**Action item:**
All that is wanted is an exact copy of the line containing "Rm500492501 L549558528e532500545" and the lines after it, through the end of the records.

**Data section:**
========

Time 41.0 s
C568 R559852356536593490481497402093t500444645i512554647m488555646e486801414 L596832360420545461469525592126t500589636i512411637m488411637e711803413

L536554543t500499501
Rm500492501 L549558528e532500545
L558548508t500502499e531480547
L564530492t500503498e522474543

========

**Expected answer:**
Rm500492501 L549558528e532500545
L558548508t500502499e531480547
L564530492t500503498e522474543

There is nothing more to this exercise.